The prosecution in George Zimmerman's murder trial called star witness Rachel Jeantel "not a very sophisticated person," but one who was telling the truth about Zimmerman following Trayvon Martin before he was shot and killed.
Jeantel was on the phone with the 17-year-old in the moments before he died, and testified that Martin told her he was being followed. She spent six hours on the witness stand, which prosecutor Bernie de la Rionda alleged was a tactic meant to try and discredit her.
Assistant state attorney Bernie de la Rionda holds up evidence to the jury while presenting the state's closing arguments against George Zimmerman during his murder trial in Sanford, Fla., July 10, 2013. (Getty Images)

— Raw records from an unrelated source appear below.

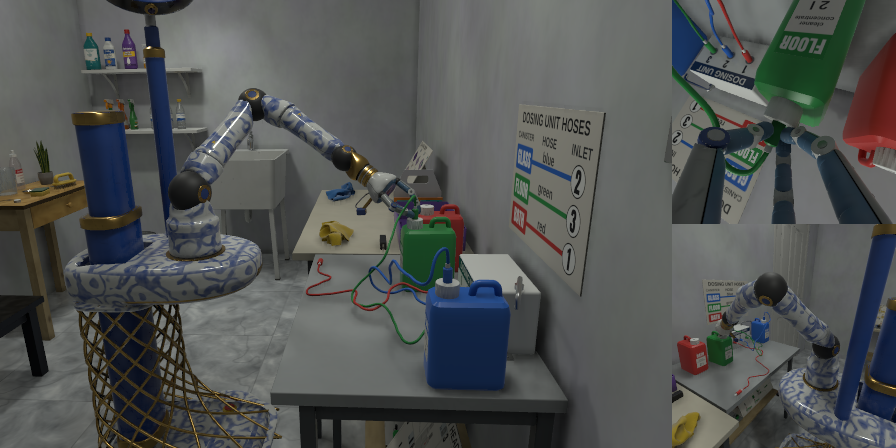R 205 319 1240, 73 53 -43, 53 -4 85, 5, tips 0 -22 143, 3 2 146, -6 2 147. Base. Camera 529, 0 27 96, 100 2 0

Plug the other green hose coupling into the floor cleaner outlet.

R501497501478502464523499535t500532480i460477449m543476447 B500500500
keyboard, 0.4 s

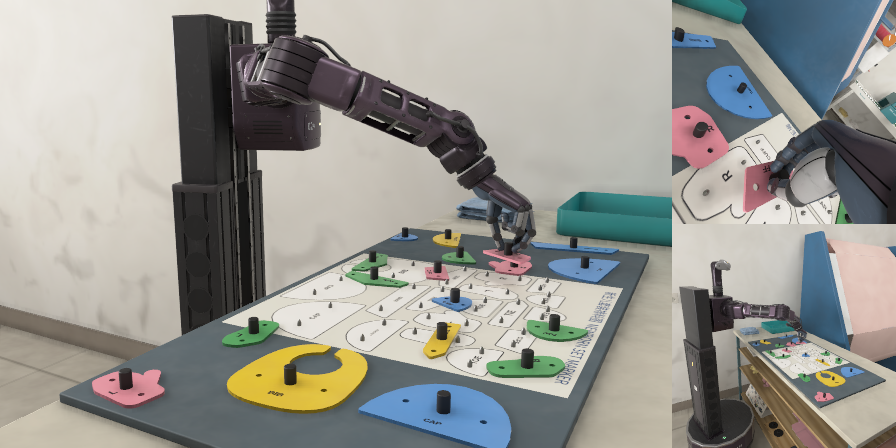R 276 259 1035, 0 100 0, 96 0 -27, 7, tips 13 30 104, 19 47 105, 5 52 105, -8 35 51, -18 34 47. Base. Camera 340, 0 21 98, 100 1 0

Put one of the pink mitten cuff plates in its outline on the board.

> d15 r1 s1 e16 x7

"Now, this young lady -- and I will submit to you is not a very sophisticated person, she's not the most educated, but she's a human being and she spoke the best she could," prosecutor Bernie de la Rionda told the jury. "She happens to be, what, Haitian, or of Haitian descent. Made a big deal about 'oh, you can't read cursive.' Yeah, she can't, unfortunately. She's what, 18, 19? But did what she tell you, as best she could, and maybe her English wasn't the best, her speech, her language was a little colorful...but did she speak the truth? Because when you think of it, she was the person that was speaking to the victim."
Jeantel described how Martin said a "creepy-ass cracker" was following him, a phrase that drew particular scrutiny from the defense, who suggested it was Martin, not Zimmerman, who injected race into the confrontation.
Witness Rachel Jeantel continues her testimony during George Zimmerman's trial in Seminole circuit court in Sanford, Fla. Thursday, June 27, 2013. (AP)
"She could have embellished, she could have lied about what the victim said...her use of colorful language doesn't mean that her testimony is less credible, just because she's not a highly educated individual," de la Rionda said.
"She spent hours on that witness stand, why?" he continued. "An attempt to discredit her in some way? You decide whether she's telling the truth."
De La Rionda told the jury Zimmerman "profiled" Martin as a criminal and made false assumptions about him.
"A teenager is dead. He is dead through no fault of his own," de la Rionda said. "He is dead because another man made assumptions. That man assumed certain things. ...Unfortunately because his assumptions were wrong, Trayvon Benjamin Martin no longer walks on this Earth."
Zimmerman's defense attorneys will make their closing argument Friday morning, after which the case will go to the jury. In addition to the second-degree murder charge that Zimmerman faces, jurors will be permitted to consider the lesser charge of manslaughter as well.